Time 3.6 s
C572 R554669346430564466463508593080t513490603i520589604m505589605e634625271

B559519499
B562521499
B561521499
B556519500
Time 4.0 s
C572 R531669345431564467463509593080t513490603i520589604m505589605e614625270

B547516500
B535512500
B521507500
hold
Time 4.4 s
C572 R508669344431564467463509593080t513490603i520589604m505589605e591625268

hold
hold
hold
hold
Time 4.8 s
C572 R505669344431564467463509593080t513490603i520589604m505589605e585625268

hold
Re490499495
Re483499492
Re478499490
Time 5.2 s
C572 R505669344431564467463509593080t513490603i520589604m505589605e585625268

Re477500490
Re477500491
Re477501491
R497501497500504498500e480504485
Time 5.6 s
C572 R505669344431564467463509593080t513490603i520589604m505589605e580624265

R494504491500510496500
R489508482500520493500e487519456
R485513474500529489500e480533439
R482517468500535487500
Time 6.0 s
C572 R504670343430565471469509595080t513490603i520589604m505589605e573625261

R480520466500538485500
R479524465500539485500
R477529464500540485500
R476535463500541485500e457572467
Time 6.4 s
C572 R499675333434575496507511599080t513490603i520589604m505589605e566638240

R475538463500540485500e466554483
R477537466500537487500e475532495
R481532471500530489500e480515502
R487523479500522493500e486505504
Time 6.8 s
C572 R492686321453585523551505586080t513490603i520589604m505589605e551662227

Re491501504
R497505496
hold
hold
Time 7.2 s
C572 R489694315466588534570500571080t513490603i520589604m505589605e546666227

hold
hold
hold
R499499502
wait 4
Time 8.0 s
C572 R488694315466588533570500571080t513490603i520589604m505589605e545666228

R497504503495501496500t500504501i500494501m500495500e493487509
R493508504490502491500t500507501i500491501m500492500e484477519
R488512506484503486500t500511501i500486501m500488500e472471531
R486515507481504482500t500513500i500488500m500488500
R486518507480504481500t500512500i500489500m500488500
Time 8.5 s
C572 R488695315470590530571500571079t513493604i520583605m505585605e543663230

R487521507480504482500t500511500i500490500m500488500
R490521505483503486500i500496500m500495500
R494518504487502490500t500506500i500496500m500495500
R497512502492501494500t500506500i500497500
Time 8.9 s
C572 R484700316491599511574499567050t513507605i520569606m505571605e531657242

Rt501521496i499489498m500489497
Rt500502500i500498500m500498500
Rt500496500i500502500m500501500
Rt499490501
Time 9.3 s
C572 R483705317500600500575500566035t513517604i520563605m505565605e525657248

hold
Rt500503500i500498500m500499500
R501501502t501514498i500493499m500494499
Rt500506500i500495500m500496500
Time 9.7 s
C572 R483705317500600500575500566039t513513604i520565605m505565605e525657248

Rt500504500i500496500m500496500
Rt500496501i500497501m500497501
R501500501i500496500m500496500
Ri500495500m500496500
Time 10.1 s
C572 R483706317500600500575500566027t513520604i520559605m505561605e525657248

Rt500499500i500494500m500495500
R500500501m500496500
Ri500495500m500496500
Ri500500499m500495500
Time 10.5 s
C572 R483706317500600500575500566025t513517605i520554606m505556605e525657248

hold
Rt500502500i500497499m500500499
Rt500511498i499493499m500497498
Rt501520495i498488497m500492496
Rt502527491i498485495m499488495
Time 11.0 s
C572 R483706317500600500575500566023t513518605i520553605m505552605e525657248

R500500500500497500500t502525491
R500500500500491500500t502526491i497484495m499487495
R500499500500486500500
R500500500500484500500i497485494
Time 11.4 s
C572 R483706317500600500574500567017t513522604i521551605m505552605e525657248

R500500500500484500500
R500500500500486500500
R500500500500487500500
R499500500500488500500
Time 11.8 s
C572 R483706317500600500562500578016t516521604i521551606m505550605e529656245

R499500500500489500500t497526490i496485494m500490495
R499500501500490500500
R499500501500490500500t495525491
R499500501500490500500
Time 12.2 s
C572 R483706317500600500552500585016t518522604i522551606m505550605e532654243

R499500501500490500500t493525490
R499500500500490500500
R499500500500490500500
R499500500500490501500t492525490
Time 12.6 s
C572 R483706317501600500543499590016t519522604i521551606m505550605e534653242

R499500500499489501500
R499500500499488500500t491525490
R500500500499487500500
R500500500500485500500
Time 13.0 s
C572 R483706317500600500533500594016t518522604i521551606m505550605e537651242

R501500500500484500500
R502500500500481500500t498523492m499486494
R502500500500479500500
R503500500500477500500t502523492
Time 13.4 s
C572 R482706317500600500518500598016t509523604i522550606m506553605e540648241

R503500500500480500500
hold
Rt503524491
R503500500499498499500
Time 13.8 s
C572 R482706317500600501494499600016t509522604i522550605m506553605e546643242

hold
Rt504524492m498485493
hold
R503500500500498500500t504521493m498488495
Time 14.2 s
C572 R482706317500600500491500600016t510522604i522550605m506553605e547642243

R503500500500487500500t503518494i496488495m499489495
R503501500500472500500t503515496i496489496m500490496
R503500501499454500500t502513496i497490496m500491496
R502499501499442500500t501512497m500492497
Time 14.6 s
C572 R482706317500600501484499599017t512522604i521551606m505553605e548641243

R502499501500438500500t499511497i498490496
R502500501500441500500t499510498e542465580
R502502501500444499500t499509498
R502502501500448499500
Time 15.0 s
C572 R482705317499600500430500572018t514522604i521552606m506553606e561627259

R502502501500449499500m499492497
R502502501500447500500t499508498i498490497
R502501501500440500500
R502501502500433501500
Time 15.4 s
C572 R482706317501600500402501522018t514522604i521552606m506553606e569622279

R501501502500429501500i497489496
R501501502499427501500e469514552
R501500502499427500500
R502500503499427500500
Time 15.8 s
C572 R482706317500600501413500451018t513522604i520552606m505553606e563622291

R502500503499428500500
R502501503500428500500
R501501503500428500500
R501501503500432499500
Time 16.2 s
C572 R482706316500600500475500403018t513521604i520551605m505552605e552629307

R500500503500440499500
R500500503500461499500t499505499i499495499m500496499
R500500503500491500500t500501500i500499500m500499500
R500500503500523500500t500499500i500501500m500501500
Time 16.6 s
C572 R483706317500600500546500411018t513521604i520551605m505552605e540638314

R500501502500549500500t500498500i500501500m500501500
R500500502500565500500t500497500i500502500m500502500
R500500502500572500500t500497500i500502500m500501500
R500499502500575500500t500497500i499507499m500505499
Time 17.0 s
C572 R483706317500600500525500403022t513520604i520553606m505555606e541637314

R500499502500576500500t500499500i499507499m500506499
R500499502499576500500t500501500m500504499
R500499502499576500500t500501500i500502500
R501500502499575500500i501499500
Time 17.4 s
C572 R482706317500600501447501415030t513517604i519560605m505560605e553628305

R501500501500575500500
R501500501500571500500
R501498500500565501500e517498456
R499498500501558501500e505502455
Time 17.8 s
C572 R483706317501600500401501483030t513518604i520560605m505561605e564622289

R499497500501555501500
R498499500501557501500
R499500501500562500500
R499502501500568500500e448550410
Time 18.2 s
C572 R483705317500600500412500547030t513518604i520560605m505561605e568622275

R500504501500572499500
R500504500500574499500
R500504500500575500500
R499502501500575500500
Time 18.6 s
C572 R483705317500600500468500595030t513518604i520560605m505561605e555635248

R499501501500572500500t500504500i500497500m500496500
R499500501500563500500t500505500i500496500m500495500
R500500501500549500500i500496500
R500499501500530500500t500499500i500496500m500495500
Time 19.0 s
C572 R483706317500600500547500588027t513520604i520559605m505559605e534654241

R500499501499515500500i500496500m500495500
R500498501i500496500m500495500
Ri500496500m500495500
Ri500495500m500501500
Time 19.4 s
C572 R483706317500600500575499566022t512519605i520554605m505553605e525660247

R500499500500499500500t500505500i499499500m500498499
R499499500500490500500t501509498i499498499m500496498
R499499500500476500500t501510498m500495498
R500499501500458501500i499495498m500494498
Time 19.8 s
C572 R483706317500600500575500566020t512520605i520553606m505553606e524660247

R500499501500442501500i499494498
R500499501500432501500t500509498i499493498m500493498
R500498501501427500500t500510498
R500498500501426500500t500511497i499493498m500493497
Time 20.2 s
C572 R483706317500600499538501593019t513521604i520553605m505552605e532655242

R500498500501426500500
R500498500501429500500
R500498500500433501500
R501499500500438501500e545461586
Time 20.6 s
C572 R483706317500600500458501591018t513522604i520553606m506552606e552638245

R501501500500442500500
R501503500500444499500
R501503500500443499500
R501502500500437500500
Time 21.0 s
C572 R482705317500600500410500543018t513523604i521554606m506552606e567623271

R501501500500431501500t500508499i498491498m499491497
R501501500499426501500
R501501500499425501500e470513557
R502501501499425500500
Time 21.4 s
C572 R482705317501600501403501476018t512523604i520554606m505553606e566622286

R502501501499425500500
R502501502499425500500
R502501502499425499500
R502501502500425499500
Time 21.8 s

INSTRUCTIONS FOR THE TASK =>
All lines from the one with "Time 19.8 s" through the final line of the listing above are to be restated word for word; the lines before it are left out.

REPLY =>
Time 19.8 s
C572 R483706317500600500575500566020t512520605i520553606m505553606e524660247

R500499501500442501500i499494498
R500499501500432501500t500509498i499493498m500493498
R500498501501427500500t500510498
R500498500501426500500t500511497i499493498m500493497
Time 20.2 s
C572 R483706317500600499538501593019t513521604i520553605m505552605e532655242

R500498500501426500500
R500498500501429500500
R500498500500433501500
R501499500500438501500e545461586
Time 20.6 s
C572 R483706317500600500458501591018t513522604i520553606m506552606e552638245

R501501500500442500500
R501503500500444499500
R501503500500443499500
R501502500500437500500
Time 21.0 s
C572 R482705317500600500410500543018t513523604i521554606m506552606e567623271

R501501500500431501500t500508499i498491498m499491497
R501501500499426501500
R501501500499425501500e470513557
R502501501499425500500
Time 21.4 s
C572 R482705317501600501403501476018t512523604i520554606m505553606e566622286

R502501501499425500500
R502501502499425500500
R502501502499425499500
R502501502500425499500
Time 21.8 s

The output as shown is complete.